Think of the impact of this. Government deficits will be (relatively) under control, bringing back credibility to fiat currencies. This will take some of the shine off gold and other precious metals. Commodities in general will get cheaper, not just through technological advances, but because of the absence of front-running flows that anticipate government profligacy. The dash-from-cash will slow down, and people will start trusting bond markets to preserve their wealth. Who knows, they might even start stuffing cash into their mattresses; it certainly feels softer than gold! Countries (especially in Asia) that were following Europe down the welfare state route will tarry for a while. Not India, though, which continues to promise various rights (to food, education and all the other things that it has no hope of ever providing). But overall, most countries will have better finances. This will be achieved indirectly by vacating the towering heights of the economy (infrastructure, utilities and core manufacturing), all of which will be very good for jobs and income growth.

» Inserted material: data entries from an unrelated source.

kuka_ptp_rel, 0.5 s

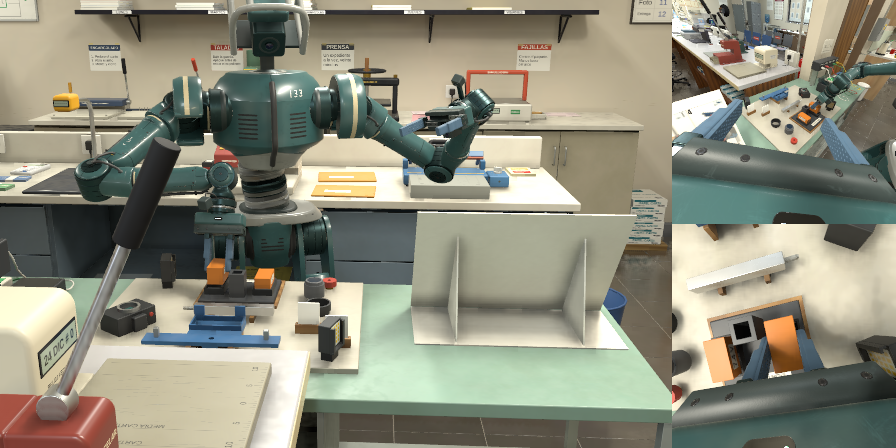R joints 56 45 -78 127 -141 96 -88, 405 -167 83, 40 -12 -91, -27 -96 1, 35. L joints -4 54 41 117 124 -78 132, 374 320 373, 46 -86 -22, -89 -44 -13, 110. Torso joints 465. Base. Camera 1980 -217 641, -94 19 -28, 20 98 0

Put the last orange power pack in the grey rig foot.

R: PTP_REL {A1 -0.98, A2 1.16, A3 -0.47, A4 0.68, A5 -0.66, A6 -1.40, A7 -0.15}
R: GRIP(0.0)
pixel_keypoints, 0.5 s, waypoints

So try and imagine a world where the cost of energy is zero, following up on zero-cost computing and communications. Incremental life expectancy comes very cheaply now, with major advances in disease control and rejuvenation. Governments don’t take their (fiscal) credibility for granted, and prefer to stay out of running businesses. Parts of the Indian economy in particular, where supply side inflation is both endemic and structural, will see an improvement in productivity. Even assuming that Indian agriculture stays the way it is, technology will still impact food production through biotech, energy management, followed by superior water and logistics management. A doubling of food productivity is all that is needed now, not a very tall order on a very small base.

What won’t happen
What will not happen is also clear. There will be no structural reforms in agriculture, no corporatisation of agriculture at one end of the spectrum, nor any land reforms at the other end of the spectrum. Politicians need to keep agriculture free of any taxation to hide their ill-gotten gains from the business of politics. This will push up the cost of real estate, but at the same time ensure that leverage levels in India stay low.

A better world
The world is going to get better. Event risks will remain, like nuclear terror and biological weapons. But they will be mitigated by a change in geopolitics through a change in, say, drone technology. The new drones being developed are microscopic, with nanotech-sized gnats sidling up to you and shooting you down. The power balance will shift back to America, which is where I would like the world’s geopolitical power to lie. I would have been much more worried if I saw power shift to China, Afghanistan or Iran, which seemed to be the alternatives this last decade.
Lastly, private Americans have been paying down debt, even if their government hasn’t. Another four to seven years and they will be down to 1950s levels, which is where the last Baby Boomer generation started. And remember, this new generation of teenagers would have seen enough bad times to hold onto their character during good times, come 2020.